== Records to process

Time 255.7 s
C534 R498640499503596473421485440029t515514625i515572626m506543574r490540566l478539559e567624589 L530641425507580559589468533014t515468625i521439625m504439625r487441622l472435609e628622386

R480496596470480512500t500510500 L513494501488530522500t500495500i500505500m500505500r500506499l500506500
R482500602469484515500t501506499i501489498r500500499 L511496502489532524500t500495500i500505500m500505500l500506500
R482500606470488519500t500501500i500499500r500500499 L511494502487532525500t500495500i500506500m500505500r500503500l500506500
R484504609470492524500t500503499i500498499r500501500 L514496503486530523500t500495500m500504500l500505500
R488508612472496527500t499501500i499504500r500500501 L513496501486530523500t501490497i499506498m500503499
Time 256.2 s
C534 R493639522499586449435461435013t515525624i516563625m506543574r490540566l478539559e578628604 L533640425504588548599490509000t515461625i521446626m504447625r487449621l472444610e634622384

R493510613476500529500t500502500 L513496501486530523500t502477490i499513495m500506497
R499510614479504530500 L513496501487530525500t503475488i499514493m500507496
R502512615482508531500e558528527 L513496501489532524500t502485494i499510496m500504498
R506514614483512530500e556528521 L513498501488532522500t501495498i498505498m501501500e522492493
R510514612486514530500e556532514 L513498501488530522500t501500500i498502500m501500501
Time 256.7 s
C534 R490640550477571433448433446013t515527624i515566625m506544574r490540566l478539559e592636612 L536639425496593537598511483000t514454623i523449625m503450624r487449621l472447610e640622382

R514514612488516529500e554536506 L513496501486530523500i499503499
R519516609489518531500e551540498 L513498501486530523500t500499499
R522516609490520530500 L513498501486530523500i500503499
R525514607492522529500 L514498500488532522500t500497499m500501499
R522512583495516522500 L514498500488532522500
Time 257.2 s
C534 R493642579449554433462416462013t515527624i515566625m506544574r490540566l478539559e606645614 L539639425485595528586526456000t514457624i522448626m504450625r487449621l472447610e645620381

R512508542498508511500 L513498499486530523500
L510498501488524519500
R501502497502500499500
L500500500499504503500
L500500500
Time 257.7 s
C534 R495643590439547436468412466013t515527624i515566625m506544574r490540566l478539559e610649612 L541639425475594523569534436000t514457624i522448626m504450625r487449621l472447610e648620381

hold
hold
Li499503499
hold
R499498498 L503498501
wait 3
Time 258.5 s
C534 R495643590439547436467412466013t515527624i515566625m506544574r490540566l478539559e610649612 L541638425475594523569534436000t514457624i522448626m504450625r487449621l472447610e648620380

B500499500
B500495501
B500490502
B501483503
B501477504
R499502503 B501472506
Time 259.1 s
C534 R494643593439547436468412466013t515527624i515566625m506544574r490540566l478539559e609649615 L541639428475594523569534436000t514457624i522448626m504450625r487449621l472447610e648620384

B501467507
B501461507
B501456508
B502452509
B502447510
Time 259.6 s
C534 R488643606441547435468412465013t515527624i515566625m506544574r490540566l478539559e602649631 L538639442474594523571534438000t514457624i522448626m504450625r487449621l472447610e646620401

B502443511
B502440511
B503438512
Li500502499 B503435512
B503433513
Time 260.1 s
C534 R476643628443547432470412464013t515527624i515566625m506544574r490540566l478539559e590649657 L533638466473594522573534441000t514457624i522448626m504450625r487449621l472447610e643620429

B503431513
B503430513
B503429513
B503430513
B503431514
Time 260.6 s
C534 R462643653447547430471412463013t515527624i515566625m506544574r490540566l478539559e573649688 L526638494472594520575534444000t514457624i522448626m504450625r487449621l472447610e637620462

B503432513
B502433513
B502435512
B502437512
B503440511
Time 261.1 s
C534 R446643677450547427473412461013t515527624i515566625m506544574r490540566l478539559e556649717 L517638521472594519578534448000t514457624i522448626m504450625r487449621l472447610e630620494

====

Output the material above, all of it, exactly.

Time 255.7 s
C534 R498640499503596473421485440029t515514625i515572626m506543574r490540566l478539559e567624589 L530641425507580559589468533014t515468625i521439625m504439625r487441622l472435609e628622386

R480496596470480512500t500510500 L513494501488530522500t500495500i500505500m500505500r500506499l500506500
R482500602469484515500t501506499i501489498r500500499 L511496502489532524500t500495500i500505500m500505500l500506500
R482500606470488519500t500501500i500499500r500500499 L511494502487532525500t500495500i500506500m500505500r500503500l500506500
R484504609470492524500t500503499i500498499r500501500 L514496503486530523500t500495500m500504500l500505500
R488508612472496527500t499501500i499504500r500500501 L513496501486530523500t501490497i499506498m500503499
Time 256.2 s
C534 R493639522499586449435461435013t515525624i516563625m506543574r490540566l478539559e578628604 L533640425504588548599490509000t515461625i521446626m504447625r487449621l472444610e634622384

R493510613476500529500t500502500 L513496501486530523500t502477490i499513495m500506497
R499510614479504530500 L513496501487530525500t503475488i499514493m500507496
R502512615482508531500e558528527 L513496501489532524500t502485494i499510496m500504498
R506514614483512530500e556528521 L513498501488532522500t501495498i498505498m501501500e522492493
R510514612486514530500e556532514 L513498501488530522500t501500500i498502500m501500501
Time 256.7 s
C534 R490640550477571433448433446013t515527624i515566625m506544574r490540566l478539559e592636612 L536639425496593537598511483000t514454623i523449625m503450624r487449621l472447610e640622382

R514514612488516529500e554536506 L513496501486530523500i499503499
R519516609489518531500e551540498 L513498501486530523500t500499499
R522516609490520530500 L513498501486530523500i500503499
R525514607492522529500 L514498500488532522500t500497499m500501499
R522512583495516522500 L514498500488532522500
Time 257.2 s
C534 R493642579449554433462416462013t515527624i515566625m506544574r490540566l478539559e606645614 L539639425485595528586526456000t514457624i522448626m504450625r487449621l472447610e645620381

R512508542498508511500 L513498499486530523500
L510498501488524519500
R501502497502500499500
L500500500499504503500
L500500500
Time 257.7 s
C534 R495643590439547436468412466013t515527624i515566625m506544574r490540566l478539559e610649612 L541639425475594523569534436000t514457624i522448626m504450625r487449621l472447610e648620381

hold
hold
Li499503499
hold
R499498498 L503498501
wait 3
Time 258.5 s
C534 R495643590439547436467412466013t515527624i515566625m506544574r490540566l478539559e610649612 L541638425475594523569534436000t514457624i522448626m504450625r487449621l472447610e648620380

B500499500
B500495501
B500490502
B501483503
B501477504
R499502503 B501472506
Time 259.1 s
C534 R494643593439547436468412466013t515527624i515566625m506544574r490540566l478539559e609649615 L541639428475594523569534436000t514457624i522448626m504450625r487449621l472447610e648620384

B501467507
B501461507
B501456508
B502452509
B502447510
Time 259.6 s
C534 R488643606441547435468412465013t515527624i515566625m506544574r490540566l478539559e602649631 L538639442474594523571534438000t514457624i522448626m504450625r487449621l472447610e646620401

B502443511
B502440511
B503438512
Li500502499 B503435512
B503433513
Time 260.1 s
C534 R476643628443547432470412464013t515527624i515566625m506544574r490540566l478539559e590649657 L533638466473594522573534441000t514457624i522448626m504450625r487449621l472447610e643620429

B503431513
B503430513
B503429513
B503430513
B503431514
Time 260.6 s
C534 R462643653447547430471412463013t515527624i515566625m506544574r490540566l478539559e573649688 L526638494472594520575534444000t514457624i522448626m504450625r487449621l472447610e637620462

B503432513
B502433513
B502435512
B502437512
B503440511
Time 261.1 s
C534 R446643677450547427473412461013t515527624i515566625m506544574r490540566l478539559e556649717 L517638521472594519578534448000t514457624i522448626m504450625r487449621l472447610e630620494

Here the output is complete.